Money market mutual funds are very conservative funds that invest exclusively, or primarily, in money markets. These guys are good at naming their funds right? If you aren’t familiar with money markets, they are essentially short term, very low risk investments that offer a great deal of security but don’t offer much in the way of return. They are ideal for investors who are looking for a small rate of return but only have a short period of time to invest and aren’t willing to take a large amount of risks with their investment.
With the best money market mutual funds the obvious advantage to money market funds is that they are relatively low risk investments but conversely they aren’t extremely profitable funds. I should point out that just because money market funds are lower risk than other mutual funds, they can and sometimes do lose money. That said if you are looking for a safe way to invest in mutual funds you should definitely look toward the money market funds. You may even be able to find tax free money market mutual funds depending on what company you invest with.

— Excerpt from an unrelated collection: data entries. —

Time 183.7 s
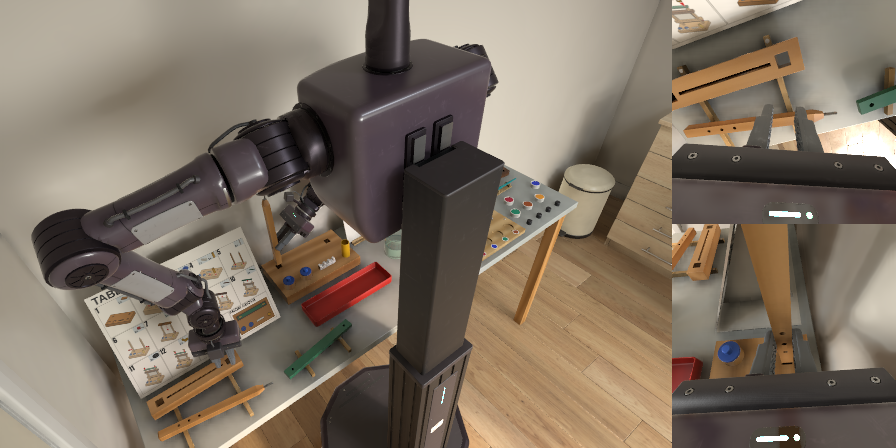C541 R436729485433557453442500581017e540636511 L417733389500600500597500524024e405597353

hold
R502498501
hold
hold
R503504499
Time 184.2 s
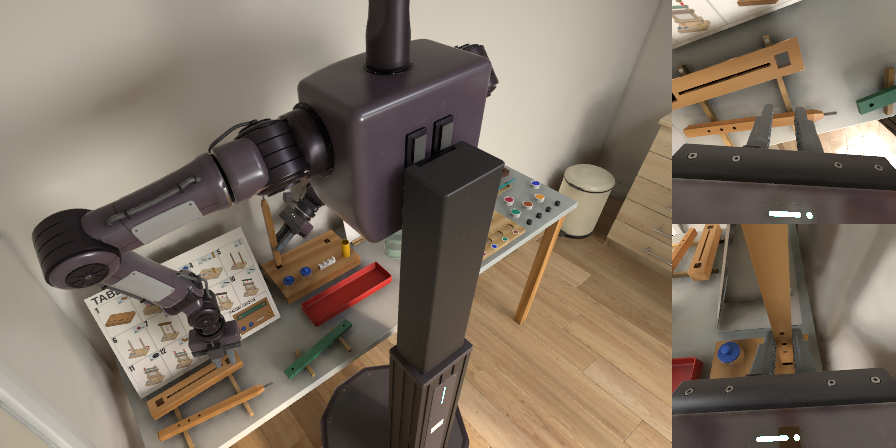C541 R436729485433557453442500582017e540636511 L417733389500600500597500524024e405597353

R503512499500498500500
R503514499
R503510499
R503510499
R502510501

With the securities that make up the fund being of the short term variety, the composition of money market funds changes very rapidly. With treasury bills and other securities maturing in a year or less, fund managers are forced to make a lot of movement in the fund to keep up. Because of this you should pay extra attention to the fund makeup as time goes on and money market mutual fund rates change, because the fund you bought in to initially may have a different makeup one or two years down the line.
One of the disadvantages of money market funds is that they are not FDIC insured like certificates of deposit (CD’s) and offer a very similar rate of return. To compensate your issuing company probably boasts a higher rate of return (albeit a small one) that will lure investors in.
As with all other sorts of mutual funds you should also make sure that you be sure that the fees and expenses that your mutual fund company charges you don’t outweigh the rate of return for your mutual funds, otherwise you should just keep your money in the bank.